A substantial part of the security risk assessment is also to determine how effective the existing security program is at the present time. We will also look to see if the intent of the security program is being fulfilled, and of course if the intent of the program is reasonable and within industry standards or expectations.

Another driving factor for conducting a security risk assessment is often a direct result of a serious security threat or incident that has happened at your organization. Many times organizations will also conduct an assessment when a serious incident has occurred at a similar business, or even at a neighboring business.

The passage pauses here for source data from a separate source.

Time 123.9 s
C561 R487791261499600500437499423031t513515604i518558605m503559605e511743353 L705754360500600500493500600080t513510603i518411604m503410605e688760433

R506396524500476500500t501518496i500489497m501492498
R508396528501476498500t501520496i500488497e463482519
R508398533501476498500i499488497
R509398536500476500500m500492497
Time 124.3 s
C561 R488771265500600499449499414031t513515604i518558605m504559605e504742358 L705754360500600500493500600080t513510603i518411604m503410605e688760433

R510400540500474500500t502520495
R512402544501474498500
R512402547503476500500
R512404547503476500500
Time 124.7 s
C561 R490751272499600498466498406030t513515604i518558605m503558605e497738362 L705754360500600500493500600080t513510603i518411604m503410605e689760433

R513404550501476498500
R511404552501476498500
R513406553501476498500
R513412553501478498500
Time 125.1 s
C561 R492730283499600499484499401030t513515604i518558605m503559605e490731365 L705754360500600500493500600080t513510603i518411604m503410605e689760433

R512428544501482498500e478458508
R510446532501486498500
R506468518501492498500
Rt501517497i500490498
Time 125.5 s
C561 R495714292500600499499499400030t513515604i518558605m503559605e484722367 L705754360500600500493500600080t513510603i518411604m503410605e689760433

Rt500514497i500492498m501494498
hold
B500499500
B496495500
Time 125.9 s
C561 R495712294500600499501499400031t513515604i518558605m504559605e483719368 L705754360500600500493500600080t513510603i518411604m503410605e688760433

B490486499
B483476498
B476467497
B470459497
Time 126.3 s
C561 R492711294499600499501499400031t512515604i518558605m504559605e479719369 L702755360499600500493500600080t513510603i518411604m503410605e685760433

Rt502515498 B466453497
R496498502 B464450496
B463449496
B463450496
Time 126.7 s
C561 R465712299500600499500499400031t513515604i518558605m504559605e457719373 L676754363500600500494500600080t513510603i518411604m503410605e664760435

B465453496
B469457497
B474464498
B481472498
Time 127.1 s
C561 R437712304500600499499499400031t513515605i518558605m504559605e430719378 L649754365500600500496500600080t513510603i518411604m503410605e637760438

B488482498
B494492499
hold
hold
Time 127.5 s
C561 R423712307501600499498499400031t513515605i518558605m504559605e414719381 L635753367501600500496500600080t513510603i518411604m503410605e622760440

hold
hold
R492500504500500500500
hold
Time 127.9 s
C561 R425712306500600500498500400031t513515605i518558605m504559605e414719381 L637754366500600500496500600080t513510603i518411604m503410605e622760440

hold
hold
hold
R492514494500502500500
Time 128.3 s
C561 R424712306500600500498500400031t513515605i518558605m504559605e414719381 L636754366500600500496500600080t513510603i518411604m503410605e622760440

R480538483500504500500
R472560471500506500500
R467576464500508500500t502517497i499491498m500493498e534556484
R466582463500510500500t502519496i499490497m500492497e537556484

Case in point—after each mass killing or terrorist attack within the United States, there is often an internal review conducted at many organizations, many of which may have no direct relation to the business or facility where the attack occurred. Of course those organizations that had the security incident happen at their location are often responding to, and eventually preparing for, criminal or civil actions as a direct result of the incident. The unfortunate thing is that an incident has already occurred and the organization may just now be attempting to identify its security risks. In this case, the intent for the assessment is more reactive and along the lines of damage control. In addition, if the organization completed a security risk assessment in the past, it will also likely be looking at that document as part of its review.